Insider Brief
- BQP secured a strategic investment from IBM Ventures, bringing its total funding to $8 million to expand its physics-simulation platform beyond aerospace and defense.
- BQP said contracted and committed revenue has increased eightfold since its 2025 seed round, while its customer base has tripled and platform users have grown twentyfold.
- Its BQPhy platform runs physics and AI solvers on existing CPU and GPU systems while preparing customers for future hybrid quantum-classical computing.
PRESS RELEASE — BQP, the physics acceleration company, today announced a strategic investment from IBM Ventures, the venture capital arm of IBM. The investment brings BQP‘s total funding to $8M and funds BQPhy®’s expansion from engineering design into operational deployment, scaling delivery and go-to-market as BQP expands beyond aerospace and defense. Venn10 Capital and existing investor Monta Vista Capital also participated. Since its 2025 seed round, backed by New York State’s venture arm and other institutional investors, BQP has grown contracted and committed revenue 8x, tripling its customer base and growing platform users 20x.
“An engineer with a deadline doesn’t care where the answer came from. They care that it arrived in time and that the physics is right. The industry spent years treating this as a hardware problem that warranted faster chips, more of them, and eventually a quantum one. But it was always a software problem,” said Abhishek Chopra, Founder and CEO of BQP.
Chopra added: “We spent those years earning our way into engineering workflows, so when the quantum machines are ready, nothing about how those teams work has to change. That’s the path IBM has watched us build since 2023, and this investment says it’s the right one.”

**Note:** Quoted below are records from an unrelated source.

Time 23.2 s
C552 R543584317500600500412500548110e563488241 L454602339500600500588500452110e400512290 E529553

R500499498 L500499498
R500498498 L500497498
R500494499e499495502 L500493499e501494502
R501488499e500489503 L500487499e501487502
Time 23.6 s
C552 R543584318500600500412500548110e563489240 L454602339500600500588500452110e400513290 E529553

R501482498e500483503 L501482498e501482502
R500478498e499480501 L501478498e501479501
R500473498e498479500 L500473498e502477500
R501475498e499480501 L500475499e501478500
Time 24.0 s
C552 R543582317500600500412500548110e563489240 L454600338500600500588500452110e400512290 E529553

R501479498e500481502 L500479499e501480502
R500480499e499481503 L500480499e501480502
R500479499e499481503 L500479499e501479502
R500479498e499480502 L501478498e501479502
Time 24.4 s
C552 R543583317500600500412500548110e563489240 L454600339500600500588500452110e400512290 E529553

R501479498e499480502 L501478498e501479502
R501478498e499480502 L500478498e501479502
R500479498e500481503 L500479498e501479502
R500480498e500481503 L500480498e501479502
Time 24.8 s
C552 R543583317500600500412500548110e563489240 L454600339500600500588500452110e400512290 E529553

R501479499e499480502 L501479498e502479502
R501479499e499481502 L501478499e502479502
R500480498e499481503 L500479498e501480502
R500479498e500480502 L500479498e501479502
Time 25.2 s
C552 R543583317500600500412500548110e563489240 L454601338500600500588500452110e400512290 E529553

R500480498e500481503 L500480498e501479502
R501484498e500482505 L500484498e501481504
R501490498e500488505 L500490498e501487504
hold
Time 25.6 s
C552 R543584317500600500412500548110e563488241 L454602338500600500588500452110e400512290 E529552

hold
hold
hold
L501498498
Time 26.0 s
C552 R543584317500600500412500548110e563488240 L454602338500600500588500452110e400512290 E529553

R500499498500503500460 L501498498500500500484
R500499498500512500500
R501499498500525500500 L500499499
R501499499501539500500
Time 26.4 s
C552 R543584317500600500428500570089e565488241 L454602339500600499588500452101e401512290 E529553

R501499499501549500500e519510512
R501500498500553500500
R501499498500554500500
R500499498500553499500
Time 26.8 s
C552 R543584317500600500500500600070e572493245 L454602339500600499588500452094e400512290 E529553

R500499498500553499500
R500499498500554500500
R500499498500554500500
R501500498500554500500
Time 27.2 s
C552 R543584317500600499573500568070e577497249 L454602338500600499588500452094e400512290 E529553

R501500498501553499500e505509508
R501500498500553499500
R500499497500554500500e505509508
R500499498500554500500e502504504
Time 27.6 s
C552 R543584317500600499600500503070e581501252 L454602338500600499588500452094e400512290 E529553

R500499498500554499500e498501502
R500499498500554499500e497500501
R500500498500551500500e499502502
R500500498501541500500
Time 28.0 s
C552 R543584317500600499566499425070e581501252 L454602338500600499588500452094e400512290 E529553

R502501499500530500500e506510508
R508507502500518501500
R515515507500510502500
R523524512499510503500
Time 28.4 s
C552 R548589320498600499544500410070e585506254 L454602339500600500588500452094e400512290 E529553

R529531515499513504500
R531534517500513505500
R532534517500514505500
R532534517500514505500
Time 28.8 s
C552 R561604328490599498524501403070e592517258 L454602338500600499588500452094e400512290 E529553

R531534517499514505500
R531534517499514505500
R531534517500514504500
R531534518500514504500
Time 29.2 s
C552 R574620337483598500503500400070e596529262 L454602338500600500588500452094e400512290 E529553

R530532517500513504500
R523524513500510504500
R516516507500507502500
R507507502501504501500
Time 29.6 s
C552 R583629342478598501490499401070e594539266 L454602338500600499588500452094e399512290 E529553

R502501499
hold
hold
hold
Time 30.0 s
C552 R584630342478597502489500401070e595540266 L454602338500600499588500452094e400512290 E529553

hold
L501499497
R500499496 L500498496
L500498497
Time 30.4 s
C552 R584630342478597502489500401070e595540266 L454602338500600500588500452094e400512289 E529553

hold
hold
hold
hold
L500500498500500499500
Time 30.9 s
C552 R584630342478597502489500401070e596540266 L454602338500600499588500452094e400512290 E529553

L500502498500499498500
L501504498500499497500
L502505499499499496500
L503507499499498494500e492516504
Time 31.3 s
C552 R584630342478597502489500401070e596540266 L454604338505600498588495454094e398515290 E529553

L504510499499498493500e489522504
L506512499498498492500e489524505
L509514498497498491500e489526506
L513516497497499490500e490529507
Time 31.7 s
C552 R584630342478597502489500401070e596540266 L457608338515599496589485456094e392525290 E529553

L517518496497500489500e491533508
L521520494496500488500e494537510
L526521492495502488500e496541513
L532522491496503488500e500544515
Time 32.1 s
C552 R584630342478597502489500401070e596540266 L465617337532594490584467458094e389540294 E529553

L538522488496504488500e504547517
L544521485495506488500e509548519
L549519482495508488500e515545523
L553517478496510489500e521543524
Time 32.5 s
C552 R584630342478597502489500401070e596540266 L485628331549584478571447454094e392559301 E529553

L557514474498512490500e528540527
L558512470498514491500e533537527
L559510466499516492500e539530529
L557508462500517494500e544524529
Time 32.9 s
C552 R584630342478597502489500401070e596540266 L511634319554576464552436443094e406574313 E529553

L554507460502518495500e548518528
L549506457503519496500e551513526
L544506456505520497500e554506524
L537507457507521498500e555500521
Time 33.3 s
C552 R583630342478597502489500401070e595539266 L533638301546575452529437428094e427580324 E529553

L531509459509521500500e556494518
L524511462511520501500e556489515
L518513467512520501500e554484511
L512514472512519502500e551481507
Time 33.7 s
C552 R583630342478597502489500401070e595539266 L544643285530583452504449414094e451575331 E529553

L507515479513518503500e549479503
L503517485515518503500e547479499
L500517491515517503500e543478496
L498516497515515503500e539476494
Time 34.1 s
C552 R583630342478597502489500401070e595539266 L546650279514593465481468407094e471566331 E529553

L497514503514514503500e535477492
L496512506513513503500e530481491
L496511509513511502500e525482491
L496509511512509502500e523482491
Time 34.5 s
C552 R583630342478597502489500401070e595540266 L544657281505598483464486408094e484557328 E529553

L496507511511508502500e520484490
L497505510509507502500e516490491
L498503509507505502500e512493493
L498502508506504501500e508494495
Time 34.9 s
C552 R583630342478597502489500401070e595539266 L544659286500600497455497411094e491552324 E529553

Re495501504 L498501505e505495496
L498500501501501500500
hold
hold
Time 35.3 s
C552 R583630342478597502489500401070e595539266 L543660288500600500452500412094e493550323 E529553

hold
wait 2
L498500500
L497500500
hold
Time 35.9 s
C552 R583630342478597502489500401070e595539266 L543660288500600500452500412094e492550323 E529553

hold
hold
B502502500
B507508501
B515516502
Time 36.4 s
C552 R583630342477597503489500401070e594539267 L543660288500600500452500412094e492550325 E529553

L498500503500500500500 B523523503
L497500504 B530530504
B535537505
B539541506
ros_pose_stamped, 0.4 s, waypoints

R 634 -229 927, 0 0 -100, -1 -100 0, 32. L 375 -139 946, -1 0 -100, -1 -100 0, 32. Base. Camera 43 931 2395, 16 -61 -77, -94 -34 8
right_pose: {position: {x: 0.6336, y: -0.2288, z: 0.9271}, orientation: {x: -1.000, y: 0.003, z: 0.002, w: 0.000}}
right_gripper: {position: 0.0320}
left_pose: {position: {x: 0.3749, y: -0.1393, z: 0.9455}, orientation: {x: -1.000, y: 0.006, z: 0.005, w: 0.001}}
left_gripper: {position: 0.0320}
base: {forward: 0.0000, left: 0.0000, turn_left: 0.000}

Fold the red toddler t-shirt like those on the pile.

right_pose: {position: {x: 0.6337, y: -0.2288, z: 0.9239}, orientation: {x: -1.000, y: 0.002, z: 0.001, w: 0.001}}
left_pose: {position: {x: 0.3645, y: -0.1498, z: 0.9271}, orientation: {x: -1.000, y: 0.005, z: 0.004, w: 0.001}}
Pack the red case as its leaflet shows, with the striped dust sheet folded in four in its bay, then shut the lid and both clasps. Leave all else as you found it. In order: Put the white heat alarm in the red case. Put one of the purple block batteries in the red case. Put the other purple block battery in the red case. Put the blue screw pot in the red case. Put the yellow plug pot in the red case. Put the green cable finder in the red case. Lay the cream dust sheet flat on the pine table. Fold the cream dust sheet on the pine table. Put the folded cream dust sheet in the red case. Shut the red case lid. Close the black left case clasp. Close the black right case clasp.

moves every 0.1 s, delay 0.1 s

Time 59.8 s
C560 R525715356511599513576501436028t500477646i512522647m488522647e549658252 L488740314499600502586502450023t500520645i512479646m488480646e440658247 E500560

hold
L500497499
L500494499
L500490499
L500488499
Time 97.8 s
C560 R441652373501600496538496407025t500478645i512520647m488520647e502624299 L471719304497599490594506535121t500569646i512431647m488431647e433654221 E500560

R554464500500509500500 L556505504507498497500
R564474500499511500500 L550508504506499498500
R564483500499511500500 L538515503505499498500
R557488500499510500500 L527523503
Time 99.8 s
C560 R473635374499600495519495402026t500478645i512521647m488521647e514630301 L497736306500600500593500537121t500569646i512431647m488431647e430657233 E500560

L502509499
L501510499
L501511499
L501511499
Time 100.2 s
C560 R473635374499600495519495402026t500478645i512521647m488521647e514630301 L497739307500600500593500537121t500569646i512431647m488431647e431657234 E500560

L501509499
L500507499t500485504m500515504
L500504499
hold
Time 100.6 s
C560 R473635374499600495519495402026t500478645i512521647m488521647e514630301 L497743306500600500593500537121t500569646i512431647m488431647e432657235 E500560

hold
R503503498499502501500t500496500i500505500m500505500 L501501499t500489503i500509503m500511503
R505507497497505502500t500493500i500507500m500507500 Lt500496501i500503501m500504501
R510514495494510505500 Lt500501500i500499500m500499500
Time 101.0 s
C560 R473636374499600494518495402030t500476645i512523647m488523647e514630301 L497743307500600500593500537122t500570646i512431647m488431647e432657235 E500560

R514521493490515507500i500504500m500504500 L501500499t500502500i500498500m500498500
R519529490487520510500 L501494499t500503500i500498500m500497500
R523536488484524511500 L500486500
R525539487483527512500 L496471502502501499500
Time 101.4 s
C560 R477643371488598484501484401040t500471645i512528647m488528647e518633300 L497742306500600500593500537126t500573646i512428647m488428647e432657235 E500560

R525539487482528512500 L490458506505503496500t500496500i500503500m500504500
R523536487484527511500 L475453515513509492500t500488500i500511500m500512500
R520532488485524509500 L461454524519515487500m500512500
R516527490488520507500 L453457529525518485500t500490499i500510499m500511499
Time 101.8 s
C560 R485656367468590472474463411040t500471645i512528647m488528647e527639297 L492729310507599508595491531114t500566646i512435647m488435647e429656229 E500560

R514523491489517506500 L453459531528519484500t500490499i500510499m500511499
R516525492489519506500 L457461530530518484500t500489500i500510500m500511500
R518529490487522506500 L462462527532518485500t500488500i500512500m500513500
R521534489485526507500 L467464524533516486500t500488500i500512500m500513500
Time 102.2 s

Mission-critical decisions have deadlines, and high-fidelity physics simulations rarely meet them. More hardware has not closed the gap. Classical physics solvers leave roughly 85% of a GPU’s floating-point capacity idle, because the sparse iterative methods underneath simulation are bound by memory access rather than compute. Teams choose between accurate models that return the right answer too late, or fast methods that answer on time by skipping the physics, leaving hidden risk behind over-engineered safety margins.
BQPhy® removes this trade-off between speed and accuracy. Its physics-AI optimization engine resolves the full physics inside the decision window, using the GPU capacity classical solvers leave idle. The platform delivers this through two solvers that share a single SDK, integrated natively into MATLAB as a MathWorks Connections Program partner, with standard APIs for Python, Julia, and other frameworks. This enables engineers to get the answers without leaving the tools they already use. QuantumNOW™ is in production today on customers’ existing CPU and GPU infrastructure, and each deployment maps which problems belong on a QPU – making QuantumMAX™, BQP‘s quantum-native solver in development, an on-ramp rather than a bet. It is written for heterogeneous CPU-GPU-QPU execution rather than a single hardware target.
“What stood out with BQP is that users don’t have to change how they work to get quantum-accelerated results. Their proven track record of developing software that helps enterprises build a practical path toward hybrid quantum-classical computing is what gives IBM Ventures confidence in making this investment,” said Emily Fontaine, Global Head of IBM Ventures.
In aerospace and defense, BQP‘s furthest-along work is in space. Under an SBIR with the U.S. Space Force and SpaceWERX, extending earlier work with the SDA TAP Lab, BQPhy®’s physics AI propagates a catalog of more than 3,000 space objects in under a second, roughly 250x faster than the open-source Orekit solver by compressing the model using proprietary algorithms.BQP also holds a CRADA with the Air Force Research Laboratory’s Aerospace Systems Directorate and has demonstrated BQPhy® on radio-frequency signal problems for the tactical edge with NavalX. With Modovolo, BQP built a system-level propulsion optimization for UAV mission profiles, expanding from three design variables to more than twelve and tuning propeller and motor as a single unit; integration took roughly one week through the API.
In energy, BQP is applying the same platform to commercial systems, with EV battery thermal management work funded by India’s Ministry of Heavy Industries and the Indian School of Business.
The same engine that predicts where a satellite is heading also predicts how heat moves through a battery pack or a data center rack: different industries with the same high-dimensional physics that has to resolve before the decision window closes.
QuantumNOW™ is in production; QuantumMAX™ is proving out. In work presented at USNC/TAM 2026, BQP ran QuantumMAX™ on quantum hardware for uncertainty quantification in computational fluid dynamics, reaching the same accuracy as classical Monte Carlo with fewer samples on a benchmark-scale problem. BQP’s research is published in IEEE, AIAA, and APL Quantum, with best paper awards at AeroCon 2026 and the IEEE Space, Aerospace and Defence Conference (SPACE 2026).